ジョギングと鼓動、そして緊張ということ

ドイツの音楽大学での初めての卒業試験を半年後に控えていた頃のお話です。私の勉強していた音楽大学の学士卒業試験のスケジュールは2日にわたり、1日目に45分間のコンサート形式、2日目は45分間のレパートリー部門、オーケストラスタディ部門、初見演奏、2週間前に渡される新曲をレッスンなしで仕上げる、というなかなかに盛りだくさんな内容です。この卒業試験を無事に乗り切るためには、体力的、精神的にタフであることが求められますが、私も例に漏れず試験を無事乗り切るために体力をもっとつけたいと思っていました。一番お金のかからないジョギングを始めました。先日のブログ「壮大なる散歩道」でも紹介しましたが、このコースを一周、約1時間の道のりです。

上り坂や下り坂、大きなカーブがあったりと、ジョギングのコースとしてはなかなか走りがいのあるものなので、体力はずいぶんとついたような気がしました。有酸素運動で体力をつけたことは、私の卒業試験の結果にも大いに役立ったと思います。そして、さらに数年過ぎた頃、何かの記事で見かけたテーマが気にかかりました。「緊張している時の心臓の鼓動は、ジョギングをしている時のそれと同じだ」という内容です。

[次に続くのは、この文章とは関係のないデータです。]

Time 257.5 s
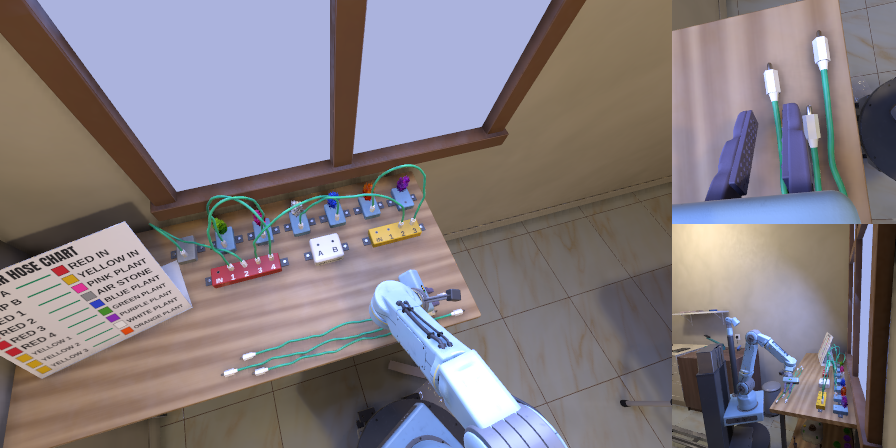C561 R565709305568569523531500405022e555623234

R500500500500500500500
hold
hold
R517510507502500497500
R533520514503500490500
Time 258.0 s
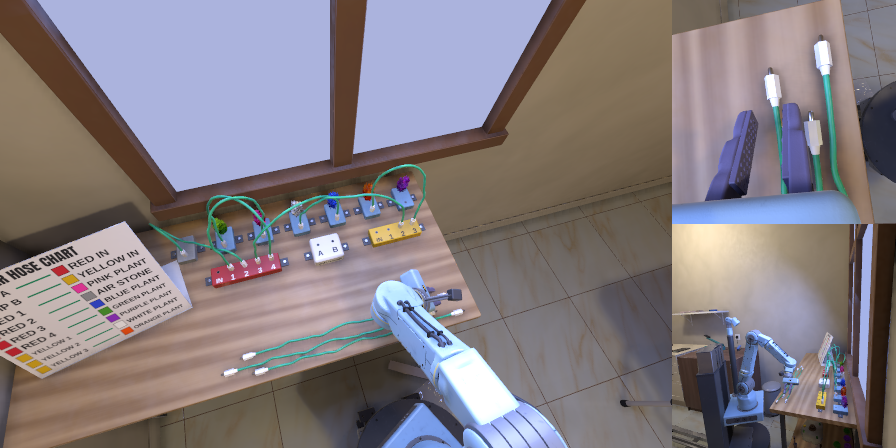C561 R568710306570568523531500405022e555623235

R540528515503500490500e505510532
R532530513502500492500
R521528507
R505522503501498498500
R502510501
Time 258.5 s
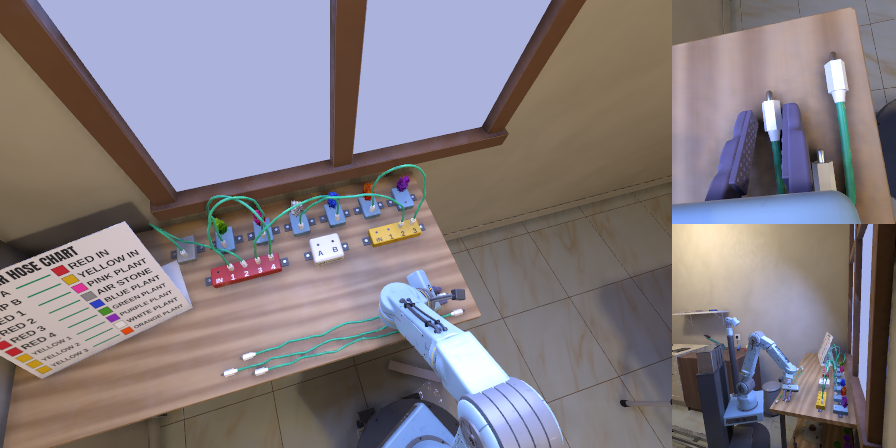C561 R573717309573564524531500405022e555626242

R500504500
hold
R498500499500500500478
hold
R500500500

音楽家、演奏家は舞台の上に立ってお客様の前で演奏して聴いていただく中で、個人の差などはありますが、大なり小なり「緊張」「あがり」と格闘しています。なぜかと言いますと、普段練習している状況と、本番の状況では自然と「緊張度が変わってくる」ためです。普段の練習から本番(お客さまが聴かれている)を想定して予行演習できれば良いのですが、なかなかそうもいきません。私が目にしたこの記事は、「緊張した時(精神的)とジョギングをした時(身体的)の鼓動は同じ速さ」という内容で、自分の意思でジョギングをする事で緊張した時の状態を作り出して、それに慣れるという事が可能になるわけです。

なるほど。私が舞台の上で緊張している時の心臓の鼓動はこのようなペースなんだな、と冷静な気持ちの時に感じる事ができ、それを受け入れるという事、さらにはその状態に慣れていく、ということの大切さを知りました。

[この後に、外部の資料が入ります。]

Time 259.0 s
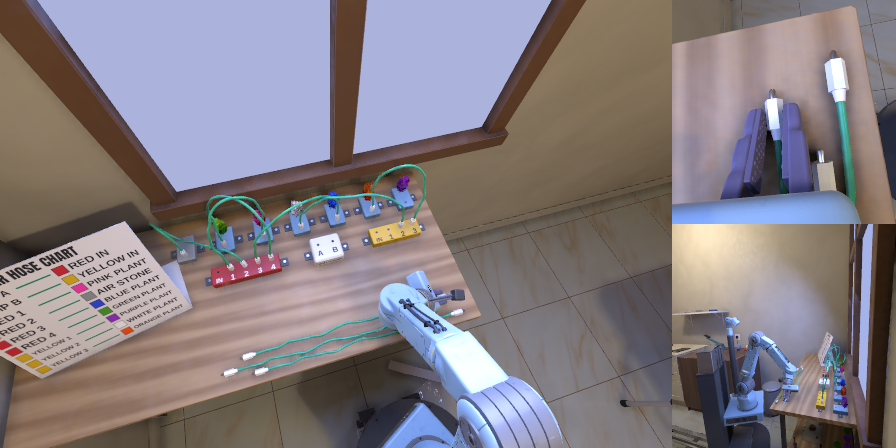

もちろん、本番を重ねていく、経験を積んでいき慣れていくことで緊張を緩和していくのも大切な手段です。それに加えて、私にとってはこの「ジョギングの時の心拍数」と「本番で緊張した時の心拍数」がとても似ているということを知る事ができたのは良かったと思います。余談ですが、私は今日本に帰って、自分の車を運転しています。そのために免許を取ったのですが、その際の実技試験、筆記試験は久々にとても緊張しました。さらに運転をするようになって、初めて通る道、ルートなど「自分にとって新しい事、リスクをともなう事」に直面した時、この「心臓の鼓動が速くなる」のだというのを味わいました。つまり、私にとってまだ経験したことのない本番と、まだ通ったことのない道を車で行くというのは、同じような緊張度ということなのですね。皆さんは、緊張する場面に直面した時、何か自分なりの対処法などお持ちですか?